Survey™

The Survey collector/analytics framework is a new generation, high-level, light-weight tool for HPC application performance metric collection

Product Overview

Survey is a broad collection and reporting tool with less impact than the more in-depth performance tools. Survey is a multi-platform Linux tool which targets collection of high-level performance metrics and analysis of applications running on both single node and large-scale platforms, including Cray platforms.

The data collected can serve as input to your existing analysis tools and dashboards covering many use cases.

A product demo and free trial of the Survey tool can be arranged by contacting us.

Use Cases

  • Utilize Survey to support application development efforts and help understand resource capabilities of computer architectures and software environments. Integrate into system and performance studies and planning process for system procurements.

  • Integrate Survey into your development framework (e.g. gitlabCI) to provide a continuous measure of performance impacts as development progresses in real time. If you are developing for multiple architectures, compilers, etc., Survey can be used to proactively alert you to potential issues that may impact performance.

  • Integrate Survey into periodic system test suites that ensure that the system is healthy.

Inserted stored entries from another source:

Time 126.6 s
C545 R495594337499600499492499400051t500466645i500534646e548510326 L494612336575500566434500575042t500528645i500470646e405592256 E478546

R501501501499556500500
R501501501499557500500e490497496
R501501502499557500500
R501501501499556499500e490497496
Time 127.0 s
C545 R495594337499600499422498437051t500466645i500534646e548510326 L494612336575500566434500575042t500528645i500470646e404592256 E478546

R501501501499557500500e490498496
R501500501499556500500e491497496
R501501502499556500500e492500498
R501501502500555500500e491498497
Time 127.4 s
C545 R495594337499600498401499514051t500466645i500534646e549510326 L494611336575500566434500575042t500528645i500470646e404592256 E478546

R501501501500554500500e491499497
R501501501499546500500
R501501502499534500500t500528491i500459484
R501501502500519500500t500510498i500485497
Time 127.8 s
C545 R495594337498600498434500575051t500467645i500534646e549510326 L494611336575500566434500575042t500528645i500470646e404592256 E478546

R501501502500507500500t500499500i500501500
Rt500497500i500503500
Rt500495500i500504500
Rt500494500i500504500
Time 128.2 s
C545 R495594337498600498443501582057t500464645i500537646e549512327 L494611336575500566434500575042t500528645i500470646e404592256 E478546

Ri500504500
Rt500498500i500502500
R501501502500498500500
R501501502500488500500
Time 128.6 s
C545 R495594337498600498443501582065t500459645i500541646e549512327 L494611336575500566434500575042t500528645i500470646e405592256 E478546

Survey collects performance and system metadata that can be used to track and monitor identified performance levels and surface potential outliers.

survey - Key Features

  • The Survey collector is designed to work on sequential, MPI, OpenMP, and hybrid codes and directly leverages several interfaces available for tools inside current MPI implementations including: MPICH, MVAPICH, MPT, and OpenMPI. It also supports multiple architectures and has been tested on machines based on Intel, AMD, ARM, and IBM P8/9 processors and integrated GPUs.

    • Is very lightweight with target goal of 1% overhead

    • Gathers multiple application performance metrics in one run

    • Gathers job metadata that includes job, hardware, and system

    • Gives a high-level performance overview (no mapping back to the source)

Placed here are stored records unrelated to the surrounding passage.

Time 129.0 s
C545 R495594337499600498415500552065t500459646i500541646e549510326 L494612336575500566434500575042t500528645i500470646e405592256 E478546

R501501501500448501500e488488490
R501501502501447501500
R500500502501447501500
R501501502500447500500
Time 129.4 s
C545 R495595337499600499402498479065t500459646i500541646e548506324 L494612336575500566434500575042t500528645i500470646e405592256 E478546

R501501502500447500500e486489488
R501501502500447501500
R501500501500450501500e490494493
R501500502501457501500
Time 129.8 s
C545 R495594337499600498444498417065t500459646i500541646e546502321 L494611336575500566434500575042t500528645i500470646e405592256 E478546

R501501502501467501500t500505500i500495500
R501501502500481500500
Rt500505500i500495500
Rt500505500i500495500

    • Identify potential areas that you may want to use a more detailed tool such as Open|SpeedShop, HPCToolkit, etc.

    • Creates data files for application metrics (.csv and .json) and metadata (json) for ingestion to local analysis frameworks

    • Pull specific metrics and metadata using our extractor

    • All raw per-thread of execution csv files are available after run (.dir that contains per thread files)

    • min, max, average output across threads of execution (including top-down for Intel)

  • executable

    • cmd line

    • linked libraries

    • launch - start/end

    • # threads/ranks

    hardware

    • cpu

    • memory

    • file systems

    • HW components

    system

    • operating system

    • resource limits

    • environmental variables

    • slurm info (RM)

    • Aggregate Metrics of all MPI ranks and OMP thread

    • Memory information (e.g. high water mark, memory allocation and free calls, allocation sizes)

    • Hardware counter information and derived metrics

    • Input/output information, I/O time, read/write times and byte counts

    • MPI information, MPI time, and percent across the threads of execution

    • OpenMP information, serial time, and time spent in OpenMP regions

  • The Survey framework has the capability to add external collection tools to build a data store that can cover additional aspects of the machine and environment (e.g. NVIDIA-smi integration). An application output collection process is also being integrated to collect and monitor application specific data.

  • Survey provides capability to extract from your collected data and has reporting capability for comparison across collection sets.